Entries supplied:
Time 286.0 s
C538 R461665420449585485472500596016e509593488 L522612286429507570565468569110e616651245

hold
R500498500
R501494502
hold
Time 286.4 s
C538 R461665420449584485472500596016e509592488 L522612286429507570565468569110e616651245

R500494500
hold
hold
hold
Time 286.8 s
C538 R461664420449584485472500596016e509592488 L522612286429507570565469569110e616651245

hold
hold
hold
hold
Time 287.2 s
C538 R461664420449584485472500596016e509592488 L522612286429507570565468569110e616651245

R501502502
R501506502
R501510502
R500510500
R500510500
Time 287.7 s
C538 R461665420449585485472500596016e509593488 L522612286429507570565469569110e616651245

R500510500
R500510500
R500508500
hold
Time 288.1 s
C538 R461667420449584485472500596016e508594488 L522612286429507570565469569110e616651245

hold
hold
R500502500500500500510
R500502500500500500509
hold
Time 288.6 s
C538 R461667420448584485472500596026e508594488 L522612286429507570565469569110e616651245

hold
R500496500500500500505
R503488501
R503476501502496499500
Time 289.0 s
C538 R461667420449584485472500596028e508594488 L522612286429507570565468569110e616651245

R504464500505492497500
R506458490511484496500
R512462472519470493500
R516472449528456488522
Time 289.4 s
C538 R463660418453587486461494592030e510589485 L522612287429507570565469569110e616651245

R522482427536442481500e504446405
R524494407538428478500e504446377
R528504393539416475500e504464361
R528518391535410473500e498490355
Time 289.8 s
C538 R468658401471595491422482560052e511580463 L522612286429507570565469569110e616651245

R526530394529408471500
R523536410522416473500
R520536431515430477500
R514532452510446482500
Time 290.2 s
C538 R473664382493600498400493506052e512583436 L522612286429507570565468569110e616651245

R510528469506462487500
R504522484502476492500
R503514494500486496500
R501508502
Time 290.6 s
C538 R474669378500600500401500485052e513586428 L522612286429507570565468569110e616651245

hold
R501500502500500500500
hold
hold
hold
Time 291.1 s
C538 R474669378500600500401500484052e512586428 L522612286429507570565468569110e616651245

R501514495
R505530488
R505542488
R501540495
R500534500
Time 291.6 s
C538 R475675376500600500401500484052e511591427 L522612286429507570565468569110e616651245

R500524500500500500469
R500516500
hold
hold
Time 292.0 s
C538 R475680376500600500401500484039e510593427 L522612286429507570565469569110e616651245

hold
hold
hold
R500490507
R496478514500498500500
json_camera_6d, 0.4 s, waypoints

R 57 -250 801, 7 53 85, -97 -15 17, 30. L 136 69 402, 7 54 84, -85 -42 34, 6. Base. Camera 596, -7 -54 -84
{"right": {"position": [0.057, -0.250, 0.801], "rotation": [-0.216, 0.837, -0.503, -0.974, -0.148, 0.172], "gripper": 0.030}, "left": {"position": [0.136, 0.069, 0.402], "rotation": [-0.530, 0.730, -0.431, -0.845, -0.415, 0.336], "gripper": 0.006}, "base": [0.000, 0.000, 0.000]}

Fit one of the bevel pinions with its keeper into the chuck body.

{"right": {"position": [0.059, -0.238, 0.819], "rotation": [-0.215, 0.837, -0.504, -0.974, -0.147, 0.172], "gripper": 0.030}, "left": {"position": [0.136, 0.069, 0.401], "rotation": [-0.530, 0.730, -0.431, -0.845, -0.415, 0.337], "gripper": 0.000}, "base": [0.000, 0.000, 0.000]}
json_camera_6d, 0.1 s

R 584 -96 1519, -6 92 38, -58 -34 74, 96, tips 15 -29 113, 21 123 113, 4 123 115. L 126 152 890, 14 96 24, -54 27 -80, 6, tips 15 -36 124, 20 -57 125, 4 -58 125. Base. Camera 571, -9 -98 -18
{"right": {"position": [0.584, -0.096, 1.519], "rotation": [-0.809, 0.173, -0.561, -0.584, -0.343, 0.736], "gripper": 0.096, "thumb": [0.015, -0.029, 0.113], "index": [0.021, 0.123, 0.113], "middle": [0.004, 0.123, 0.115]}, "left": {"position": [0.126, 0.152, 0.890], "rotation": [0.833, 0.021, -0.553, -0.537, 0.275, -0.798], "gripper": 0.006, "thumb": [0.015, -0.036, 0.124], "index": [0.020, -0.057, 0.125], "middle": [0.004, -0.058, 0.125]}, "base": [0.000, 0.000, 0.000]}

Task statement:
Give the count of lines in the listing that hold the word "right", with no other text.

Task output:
3